Selon elle, M. Ntaganda n’avait subit aucun préjudice du fait que l’accusation « ait découvert un plan de subornation et de préparation de témoins qu’il avait dirigé ». Elle a également rejeté l’argument selon lequel les enquêtes de l’accusation dans ce type de faute grave avaient rendu le procès inéquitable ou avaient en quelque sorte influencé la Chambre de première instance.
Me Bensouda a estimé que bien que la défense ait affirmé que l’équipe principale de l’accusation n’aurait pas dû donner accès aux conversations de M. Ntaganda, qu’elle avait omis de citer une jurisprudence interdisant à une équipe de l’accusation d’enquêter sur la faute présumée de l’accusé pendant le procès. Elle s’est référé à une décision de la Chambre d’appel selon laquelle le même procureur peut traiter les charges au sens de l’article 70 et des charges au sens des article 6 à 8 sans susciter un conflit d’intérêt.
L’article 70 traite des infractions contre l’administration de la justice tandis que les articles 6 à 8 traitent des génocides, des crimes contre l’humanité et des crimes de guerre qui sont considérés comme les crimes principaux pour lesquels la CPI a été fondée afin d’enquêter et d’instruire.

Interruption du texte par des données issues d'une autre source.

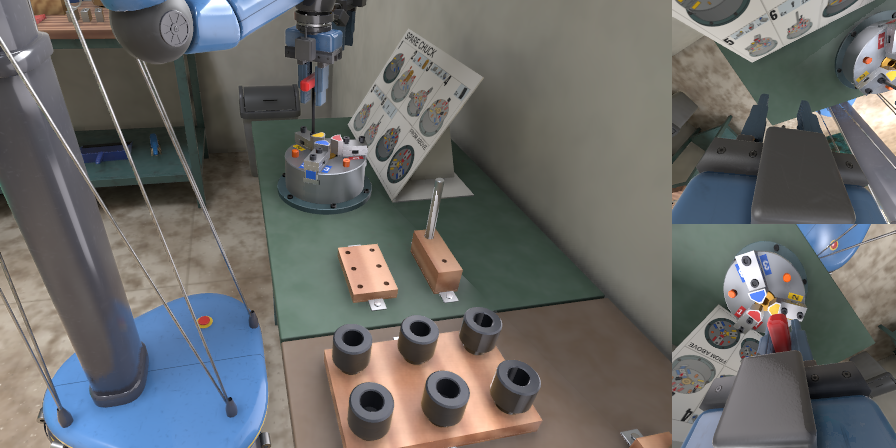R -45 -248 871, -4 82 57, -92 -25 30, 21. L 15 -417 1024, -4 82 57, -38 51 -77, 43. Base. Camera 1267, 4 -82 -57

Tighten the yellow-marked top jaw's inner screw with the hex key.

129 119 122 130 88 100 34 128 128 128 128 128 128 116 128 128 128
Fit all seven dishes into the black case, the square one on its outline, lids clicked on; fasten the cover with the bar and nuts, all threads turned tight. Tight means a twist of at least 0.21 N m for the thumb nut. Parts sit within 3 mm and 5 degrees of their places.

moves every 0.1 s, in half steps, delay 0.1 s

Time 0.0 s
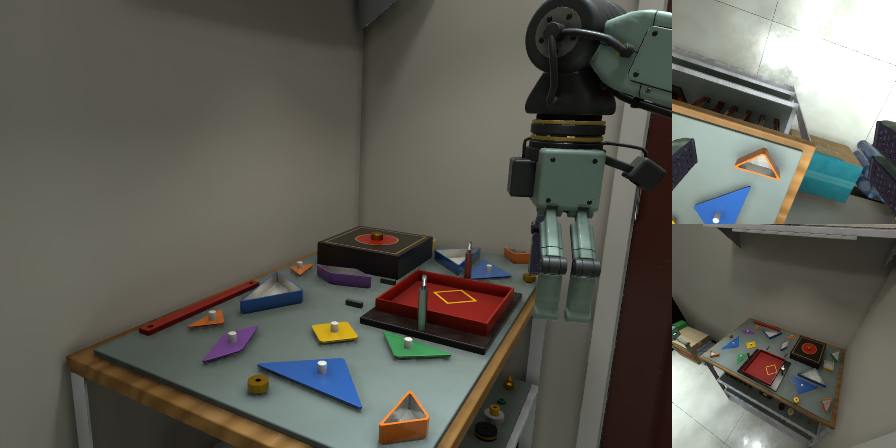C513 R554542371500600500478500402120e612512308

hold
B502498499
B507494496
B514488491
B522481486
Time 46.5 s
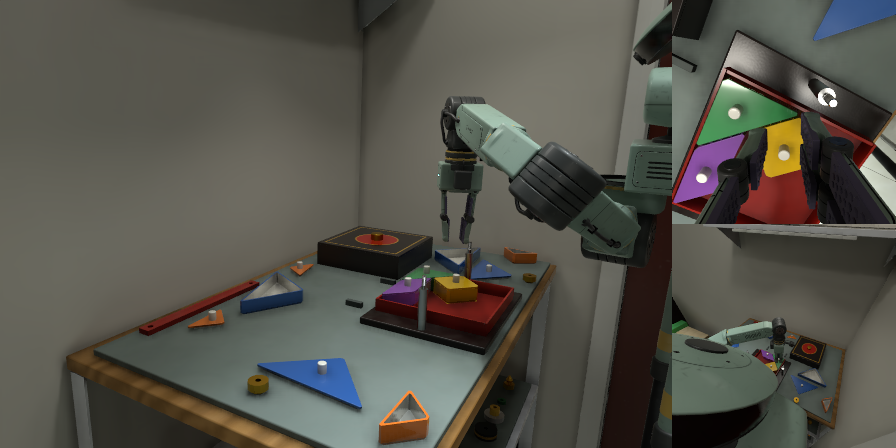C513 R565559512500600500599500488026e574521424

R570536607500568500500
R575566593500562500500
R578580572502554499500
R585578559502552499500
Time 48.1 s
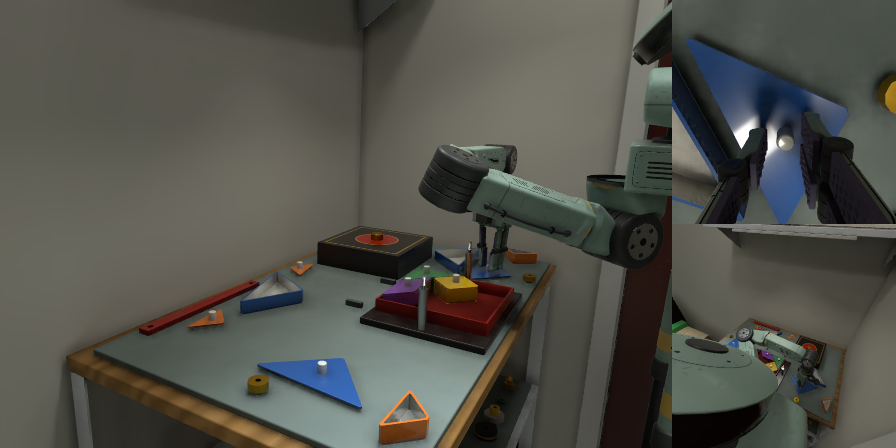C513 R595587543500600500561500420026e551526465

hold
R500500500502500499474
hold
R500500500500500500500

En septembre dernier, les juges ont émis une décision conservant les restrictions qui avaient été imposées sur les communications de M. Ntaganda en septembre dernier, après avoir conclu qu’il existait des motifs raisonnables de croire qu’il s’était personnellement engagé dans la préparation de témoins et qu’il avait également incité ses complices à le faire. Ces restrictions ont été ensuite maintenues le mois dernier dans une décision sur une requête de la défense.
En 2015, les juges ont accordé à l’accusation un accès aux conversations non confidentielles de Thomas Lubanga datant de mars 2013 pour faciliter les enquêtes menées en vertu de l’article 70. En novembre dernier, l’accusation avait divulgué à la défense 20 968 enregistrements, qui indiquerait selon elle de « graves et inquiétantes tentatives »de M. Ntaganda et de M. Lubanga destinées à interférer dans les enquêtes de l’accusation et avec les témoins et à préparer les témoins potentiels de la défense. Les enregistrements comprennent 4 684 fichiers audio de conversations téléphoniques et de 4 684 fichiers de métadonnées avec des informations sur la date, le temps de début, le temps de fin ainsi que la durée de la conversation et le numéro de téléphone appelé par M. Ntaganda et M. Lubanga.
Le procès de M. Ntaganda pour treize chefs de crimes de guerre et cinq chefs de crimes contre l’humanité a débuté en septembre 2015. Tous les témoins de l’accusation ont conclu leurs témoignages. Trois victimes participant au procès ont témoigné la semaine dernière alors que cinq autres victimes avaient précédemment présenté leurs vues et préoccupations aux juges. La défense devrait débuter ses moyens de preuve à la fin du mois prochain.
Les avocats de M. Ntaganda ont déclaré que l’accusation tentait d’introduire des éléments de preuve découlant de ces conversations dans le procès en cours. Cependant, l’accusation a rejeté cette allégation, affirmant que les éléments de preuve citées par la défense était passé dans les mains de l’accusation bien avant qu’elle n’examine les conversations. Me Bourgon a également affirmé que l’accusation cherche à rencontrer les potentiels témoins de la défense mentionnés dans les conversations de M. Ntaganda.
Les juges devraient prononcer une décision sur la demande de la défense de suspendre le procès.